Proposed county budget would fund irrigation feasibility study 

Viola calls for town hall to help educate residents 

 

Funding for a feasibility study to spray highly treated effluent on the Ocean Pines Golf Course is included in a Worcester County budget request, according to County Deputy Public Works Director John Ross.   

Ross and others discussed the proposal during an Ocean Pines Water and Wastewater Advisory Board meeting on Monday.   

He said several area golf courses already use county treated effluent for irrigation. Eagle’s Landing started last summer, Riddle Farm sprays on all 36 holes, and the back nine at Lighthouse Sound also uses highly treated effluent from the county, Ross said. He also mentioned River Run and Assateague Point.   

A proposal for a similar operation in Ocean Pines originated from the Water and Wastewater Advisory Board, late last year.   

“Highly treated effluent” refers to the water meeting current Bay Restoration standards of the Maryland Department of the Environment. County Public Works Director John Tustin previously said effluent nitrogen levels would be at or below 3 milligrams per liter (or three parts per million), and phosphorus at or below 1 milligram per liter (or one part per million).    

Before anything moves forward in Ocean Pines, however, “We need to put numbers to it and see what those numbers do,” Ross said. The proposed fiscal year 2020/2021 Ocean Pines Service Area budget includes $25,000 for an independent feasibility study. Ross said those funds, if approved, would be available starting in July.  

After that, he said the county would look for grants and/or bond money to help overhaul the irrigation system at the Ocean Pines Golf Course.   

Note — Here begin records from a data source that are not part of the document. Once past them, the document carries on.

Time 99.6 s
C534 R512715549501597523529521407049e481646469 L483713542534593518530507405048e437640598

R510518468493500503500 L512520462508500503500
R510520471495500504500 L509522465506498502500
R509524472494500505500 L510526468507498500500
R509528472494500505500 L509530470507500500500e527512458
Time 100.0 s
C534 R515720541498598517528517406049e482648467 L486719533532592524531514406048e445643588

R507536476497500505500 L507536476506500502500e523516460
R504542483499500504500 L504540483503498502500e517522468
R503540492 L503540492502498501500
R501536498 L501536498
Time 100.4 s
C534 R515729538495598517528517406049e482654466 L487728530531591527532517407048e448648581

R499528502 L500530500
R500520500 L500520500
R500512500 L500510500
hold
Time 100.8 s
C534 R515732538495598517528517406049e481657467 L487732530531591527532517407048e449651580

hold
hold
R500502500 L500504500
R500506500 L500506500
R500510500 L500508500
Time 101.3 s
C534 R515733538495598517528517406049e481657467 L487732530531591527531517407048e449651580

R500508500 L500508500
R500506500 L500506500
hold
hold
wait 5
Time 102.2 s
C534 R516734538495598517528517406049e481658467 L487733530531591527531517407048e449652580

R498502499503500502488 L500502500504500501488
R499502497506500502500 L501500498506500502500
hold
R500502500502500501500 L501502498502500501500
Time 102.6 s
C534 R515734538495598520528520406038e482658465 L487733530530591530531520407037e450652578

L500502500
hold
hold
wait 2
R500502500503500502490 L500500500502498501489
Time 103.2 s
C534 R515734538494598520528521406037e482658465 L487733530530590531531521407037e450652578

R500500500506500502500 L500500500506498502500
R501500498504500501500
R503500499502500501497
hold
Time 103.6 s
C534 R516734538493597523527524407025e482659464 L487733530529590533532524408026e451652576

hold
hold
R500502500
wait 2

Repayment of any bond would likely not come from the Ocean Pines assessment, but rather through county utility charges spread out over several years. One estimate called for increases of $2-$3 per quarter, while projections to replace the irrigation system currently range from $1 million to $3 million.  

The existing system is more than 50 years old and cannot handle spraying treated effluent. According to Ocean Pines records, the Association has spent upwards of $850,000 for repairs and maintenance of the system, since 1992, for an average of about $30,000 per year.  

If the project were to move forward, it would likely be a two-to-four-year process before spraying started, Ross said.   

Ocean Pines General Manager John Viola, during the meeting, said the Association was “in favor of this very preliminary study,” but that he and other officials need much more information.   

“That’s why we’re here – to learn and understand,” he said.    

Board member Larry Perrone added, “From a theoretical standpoint we’re in favor of this, but we need to see what the numbers do.”   

Advisory Board member Jack Collins agreed any decision was “putting the cart before the horse” until more information is gathered.   

Other Advisory Board members said concerns about the existing system include that Ocean Pines currently pulls drinking water from an aquifer to irrigate the course. Ross said using treated effluent for irrigation instead of drinking water was a practice endorsed by the Maryland Department of the Environment.   

“This is exactly what they’re encouraging people to do,” he said.  

Viola, on Tuesday, said there are plans to hold a town hall within in the next few weeks, to help further educate the public on the proposal.